Bien que la technologie (intelligence artificielle, plates-formes en ligne…) soit de plus en plus présente dans l’accompagnement des épargnants dans leurs décisions d’investissement, ces derniers restent attachés au contact humain.

Contrairement à une idée répandue, l’argent n’est peut-être pas un sujet si tabou en France. C’est ce que révèle la première édition du baromètre de Corum L’Épargne et OpinionWay. En effet, sur un échantillon de 1 004 personnes, représentatif de la population française âgée de 18 ans et plus, 81 % des Français déclarent parler ouvertement des sujets liés à l’argent au sein de leur famille. Seuls 11 % le considèrent comme véritablement tabou. Les 18-24 ans sont d’ailleurs les plus à l’aise avec cette thématique : près de 9 sur 10 en parlent ouvertement. Par ailleurs, 69 % des Français abordent ce sujet avec au moins un membre de leur famille, en premier lieu le conjoint, puis les parents et les amis.

L’éducation financière

Autre enseignement à tirer de ce baromètre, 95 % des 18-24 ans estiment que l’école devrait jouer un rôle en matière d’éducation financière, contre 82 % au niveau national. La demande dépasse la simple gestion de budget : 46 % veulent que l’école leur apprenne à comprendre comment investir (contre 29 % en moyenne et 20 % chez les 65 ans et plus). Les générations les plus récemment sorties du système scolaire sont aussi celles qui en ressentent le plus le manque.

Le recours à la technologie

Réseaux sociaux, intelligence artificielle, médias spécialisés, comparateurs et plates-formes en ligne… Bien que la technologie soit de plus en plus présente pour aider à la prise de décision, les épargnants restent attachés au contact humain.

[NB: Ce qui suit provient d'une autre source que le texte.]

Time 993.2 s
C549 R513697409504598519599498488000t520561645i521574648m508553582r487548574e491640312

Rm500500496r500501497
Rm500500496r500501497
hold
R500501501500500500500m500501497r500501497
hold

Ainsi, par exemple, pour placer 5 000 €, 75 % des 18-24 ans demanderaient en priorité conseil à leur famille, soit davantage que la moyenne nationale (60 %). En revanche, pour des sommes plus importantes (à partir de 50 000 €), le conseiller en gestion de patrimoine serait l’un des interlocuteurs privilégiés. S’agissant de l’intelligence artificielle, cette dernière progresse fortement comme source de conseil, principalement chez les plus jeunes (30 % des 18-24 ans, contre 16 % en moyenne), mais elle ne se substitue pas aux autres canaux. Elle s’y ajoute. Globalement, les Français font encore très peu confiance aux outils d’intelligence artificielle pour les aider dans leurs placements financiers.

Un réflexe d’épargne

59 % des Français se disent inquiets pour la situation financière future de leurs enfants (21 % même très inquiets), contre 39 % pour celle de leurs parents. Deux tiers des non-retraités s’inquiètent, par ailleurs, pour leur propre retraite. Face à ce constat, un réflexe émerge : commencer à épargner tôt. 41 % des 18-24 ans estiment qu’il faut commencer à épargner pour la retraite dès les études, contre 14 % en moyenne nationale.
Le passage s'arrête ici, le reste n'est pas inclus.